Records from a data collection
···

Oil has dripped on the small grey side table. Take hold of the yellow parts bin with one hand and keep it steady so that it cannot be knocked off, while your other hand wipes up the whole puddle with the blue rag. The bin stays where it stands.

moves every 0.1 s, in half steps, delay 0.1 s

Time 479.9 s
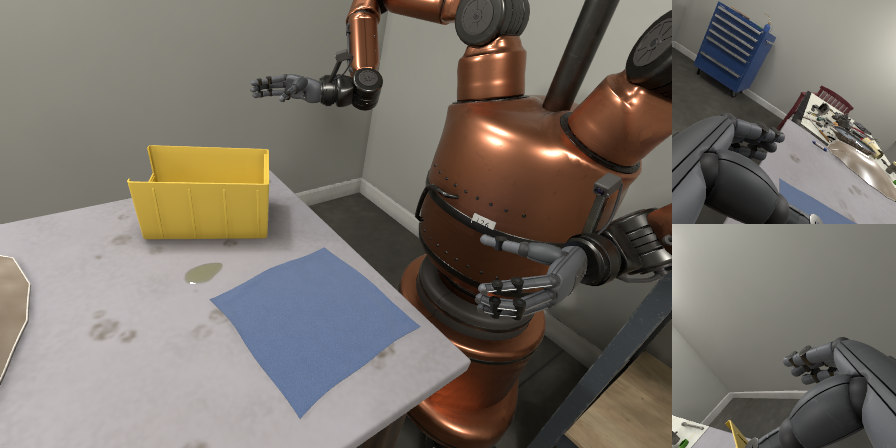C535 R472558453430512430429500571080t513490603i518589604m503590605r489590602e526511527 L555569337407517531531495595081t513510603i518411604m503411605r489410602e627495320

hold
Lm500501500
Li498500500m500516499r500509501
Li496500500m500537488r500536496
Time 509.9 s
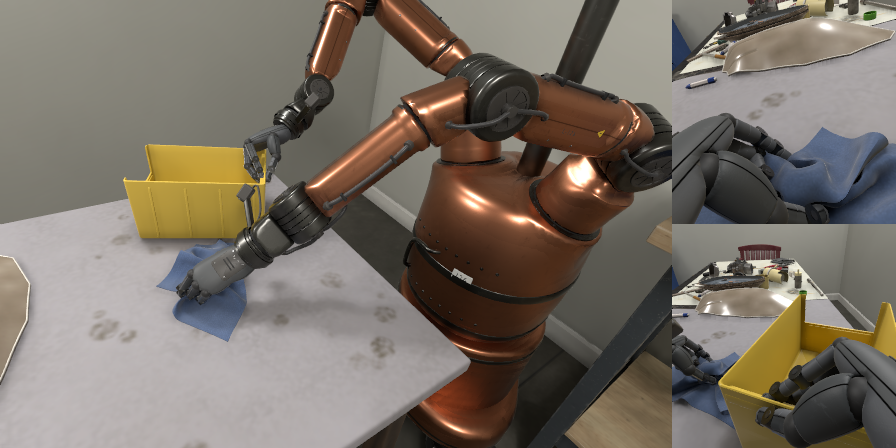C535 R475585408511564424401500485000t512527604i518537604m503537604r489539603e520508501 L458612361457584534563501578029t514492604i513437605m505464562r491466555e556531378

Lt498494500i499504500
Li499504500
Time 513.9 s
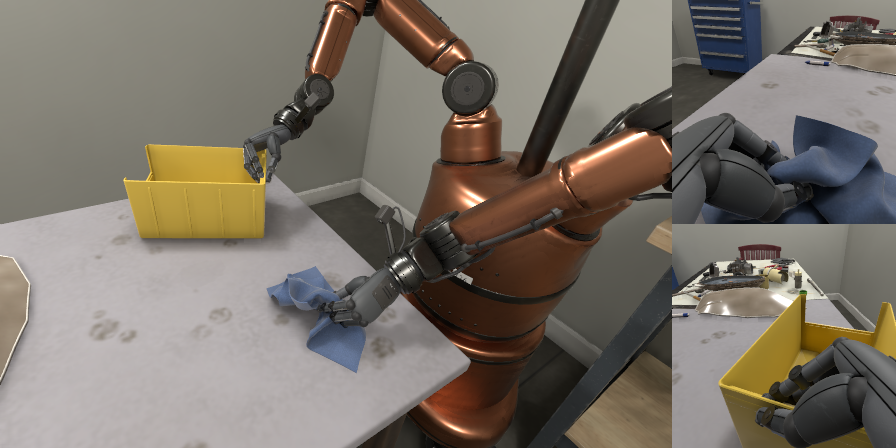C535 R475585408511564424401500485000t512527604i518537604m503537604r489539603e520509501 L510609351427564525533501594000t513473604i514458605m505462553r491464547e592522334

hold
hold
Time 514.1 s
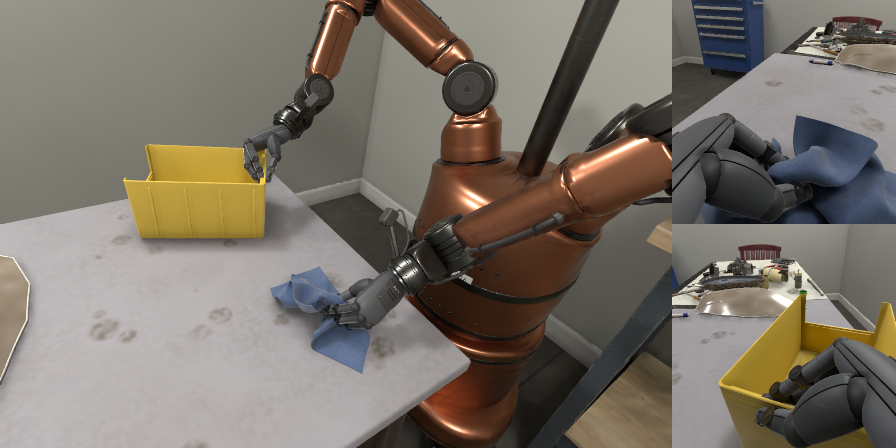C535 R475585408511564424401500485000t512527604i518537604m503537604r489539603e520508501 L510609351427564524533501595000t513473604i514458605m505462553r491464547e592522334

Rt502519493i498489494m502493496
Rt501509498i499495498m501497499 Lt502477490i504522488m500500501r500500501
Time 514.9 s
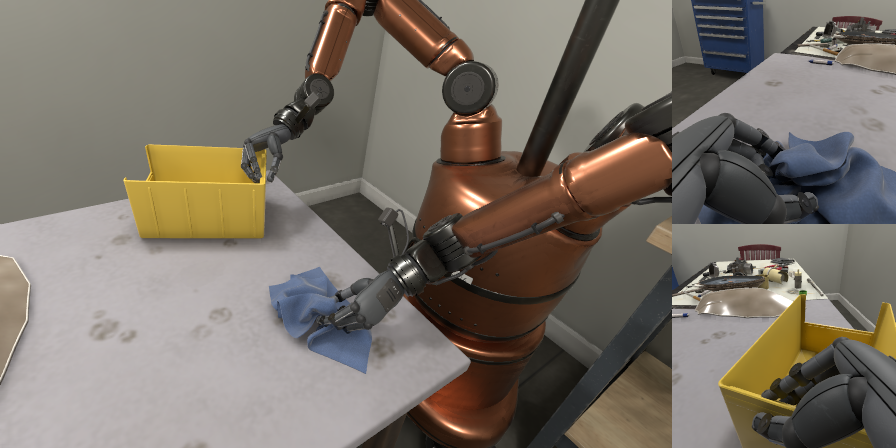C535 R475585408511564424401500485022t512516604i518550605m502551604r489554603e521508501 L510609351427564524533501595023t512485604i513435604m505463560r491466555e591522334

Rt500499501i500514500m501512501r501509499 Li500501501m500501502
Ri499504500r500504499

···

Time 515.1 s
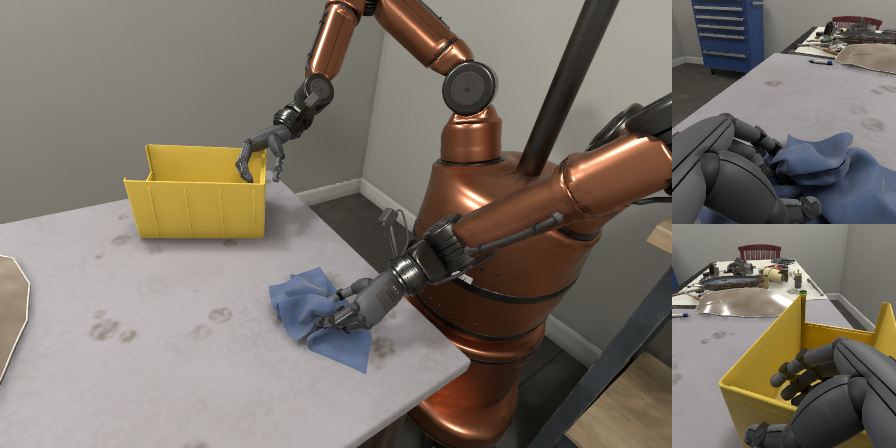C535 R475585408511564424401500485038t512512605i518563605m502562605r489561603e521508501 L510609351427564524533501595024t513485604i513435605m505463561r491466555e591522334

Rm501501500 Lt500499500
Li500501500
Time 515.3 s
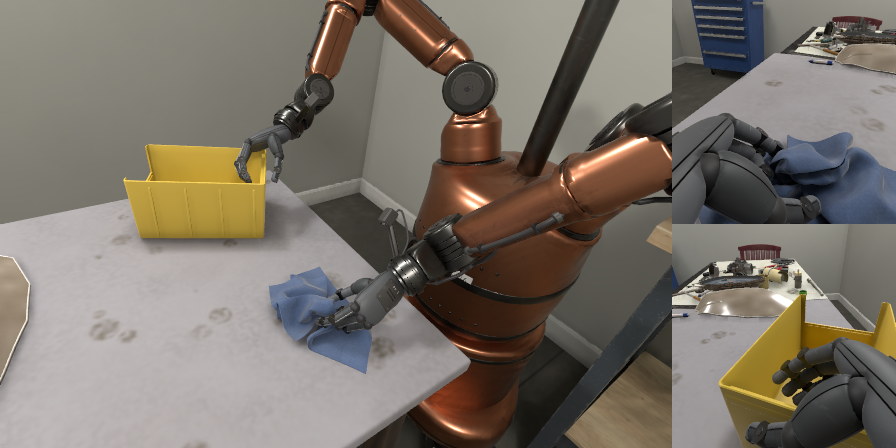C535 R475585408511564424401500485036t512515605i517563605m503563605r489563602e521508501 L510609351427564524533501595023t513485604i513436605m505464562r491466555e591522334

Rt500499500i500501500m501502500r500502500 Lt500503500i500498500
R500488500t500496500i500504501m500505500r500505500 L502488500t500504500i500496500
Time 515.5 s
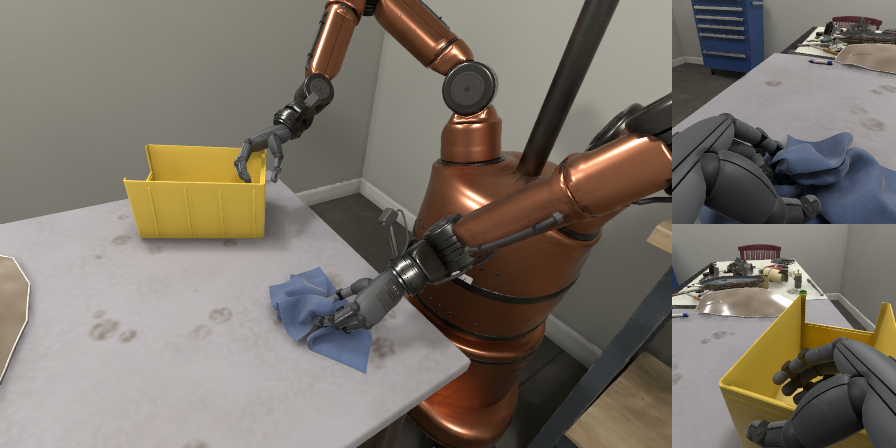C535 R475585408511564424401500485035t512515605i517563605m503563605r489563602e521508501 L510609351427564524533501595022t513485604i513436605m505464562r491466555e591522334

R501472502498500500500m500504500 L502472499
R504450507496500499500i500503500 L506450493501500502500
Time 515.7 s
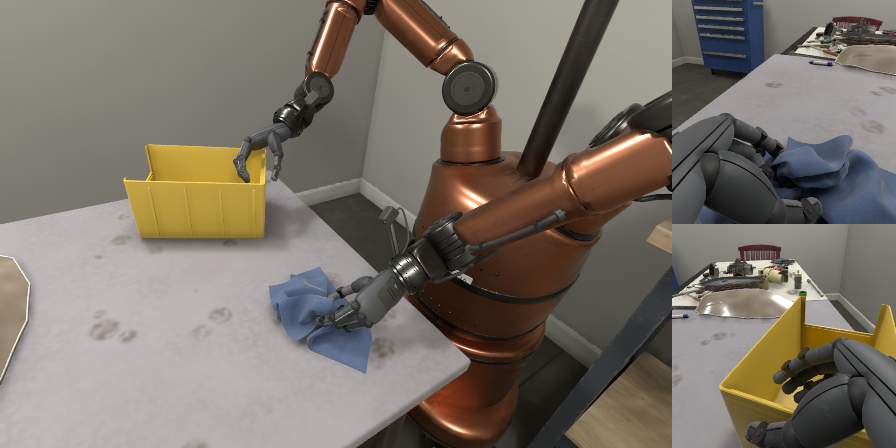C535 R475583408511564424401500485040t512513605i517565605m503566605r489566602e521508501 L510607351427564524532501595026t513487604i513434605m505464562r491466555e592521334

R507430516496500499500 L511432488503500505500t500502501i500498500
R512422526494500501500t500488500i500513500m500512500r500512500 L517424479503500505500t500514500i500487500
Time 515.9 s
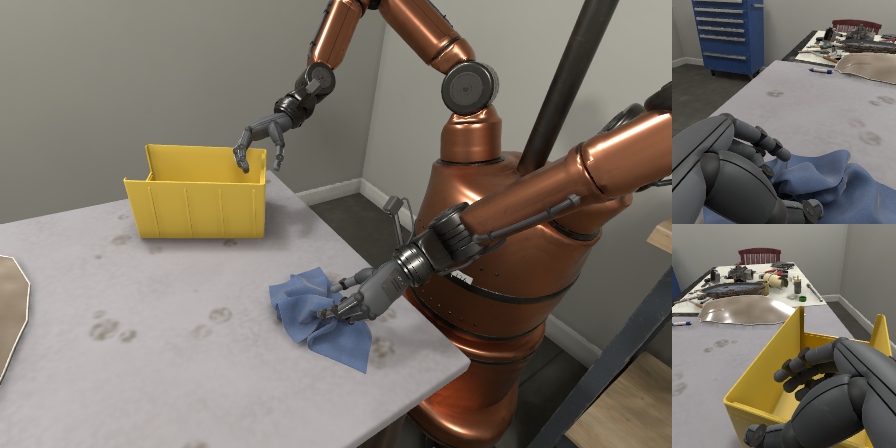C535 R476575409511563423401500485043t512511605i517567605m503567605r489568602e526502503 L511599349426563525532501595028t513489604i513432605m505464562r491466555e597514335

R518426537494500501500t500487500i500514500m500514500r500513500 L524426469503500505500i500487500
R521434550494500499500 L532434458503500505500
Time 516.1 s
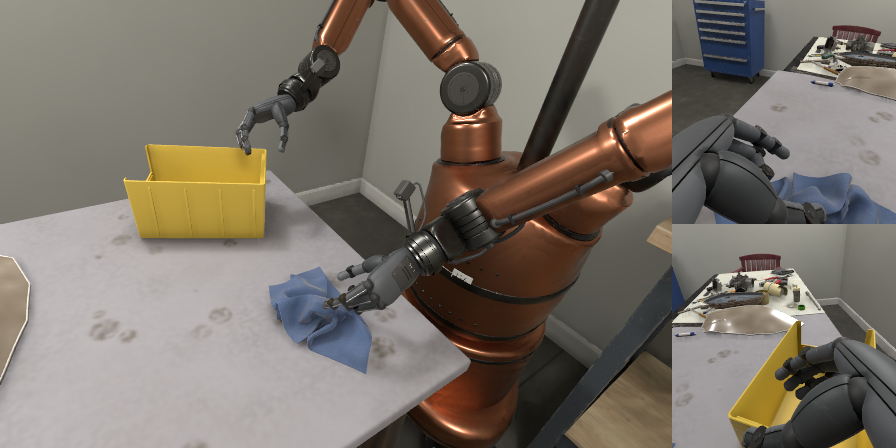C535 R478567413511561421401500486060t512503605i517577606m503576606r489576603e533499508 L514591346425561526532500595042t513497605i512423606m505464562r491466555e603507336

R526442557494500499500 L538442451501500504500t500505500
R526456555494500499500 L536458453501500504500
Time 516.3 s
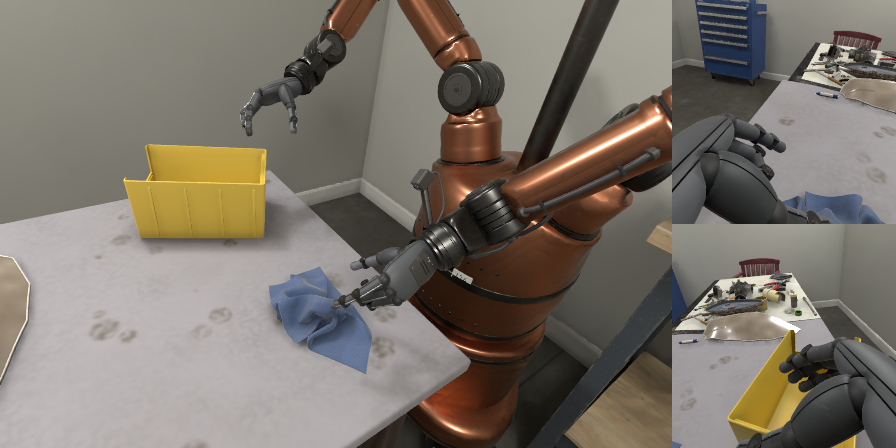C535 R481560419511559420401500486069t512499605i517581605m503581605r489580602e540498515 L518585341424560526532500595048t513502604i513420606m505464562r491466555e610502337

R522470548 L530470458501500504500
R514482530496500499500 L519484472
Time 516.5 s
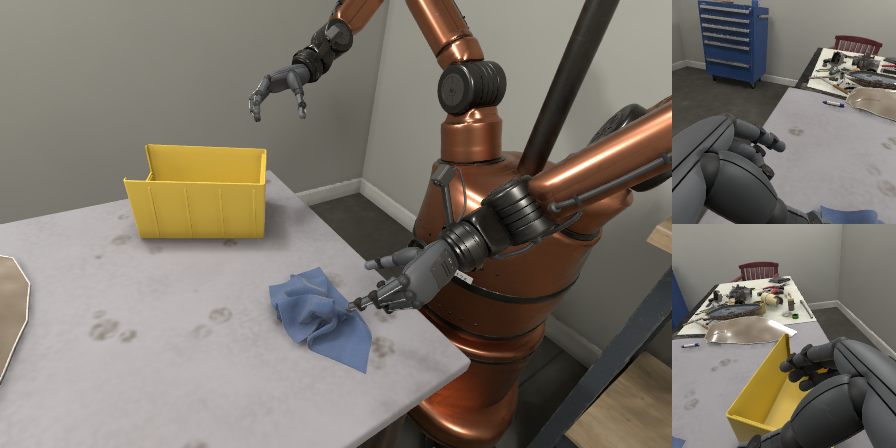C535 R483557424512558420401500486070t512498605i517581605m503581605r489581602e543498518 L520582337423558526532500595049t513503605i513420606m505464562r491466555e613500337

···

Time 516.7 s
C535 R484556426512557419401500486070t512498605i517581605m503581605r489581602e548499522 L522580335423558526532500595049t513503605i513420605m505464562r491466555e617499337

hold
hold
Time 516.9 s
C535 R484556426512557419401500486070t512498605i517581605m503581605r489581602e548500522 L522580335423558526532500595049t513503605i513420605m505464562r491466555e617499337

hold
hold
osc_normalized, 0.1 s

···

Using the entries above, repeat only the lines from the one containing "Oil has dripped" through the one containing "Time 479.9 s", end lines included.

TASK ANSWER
Oil has dripped on the small grey side table. Take hold of the yellow parts bin with one hand and keep it steady so that it cannot be knocked off, while your other hand wipes up the whole puddle with the blue rag. The bin stays where it stands.

moves every 0.1 s, in half steps, delay 0.1 s

Time 479.9 s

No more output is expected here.